7
Sirviéndose de la luz del teléfono de Sandra, se pusieron a buscar el punto donde el desconocido había excavado.
—Aquí es —anunció Marcus.
Ambos se inclinaron sobre un pequeño montón de tierra recién removida.
El penitenciario sacó del bolsillo de la americana un guante de látex y se lo puso. A continuación empezó a apartar la tierra, lentamente y con cuidado. Sandra observaba la operación con impaciencia, iluminando el sitio con el móvil. Poco después, Marcus se detuvo.
—Y bien, ¿por qué no sigues? —preguntó la policía.
—Aquí no hay nada.
—Pero habías dicho que…
—Lo sé —la interrumpió con calma—. No lo entiendo: la tierra está removida, tú también lo has visto.

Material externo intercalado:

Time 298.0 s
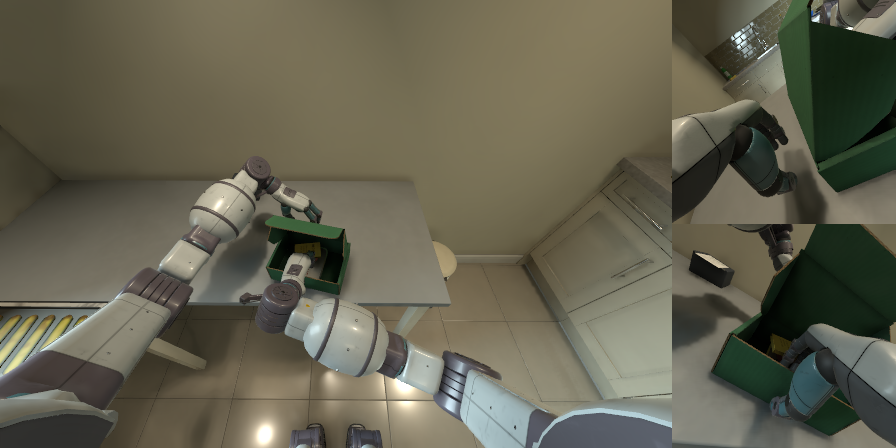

Se pusieron de pie y se quedaron en silencio. Marcus temía que Sandra volviera a preguntarle qué estaba haciendo allí. Para no levantar sospechas, se obligó a dejar a un lado esos pensamientos.
—¿Qué sabes de este asunto?
Pareció que ella dudaba un momento, pensando en lo que tenía que hacer.
—No estás obligada a decírmelo. Pero quizá pueda echarte una mano.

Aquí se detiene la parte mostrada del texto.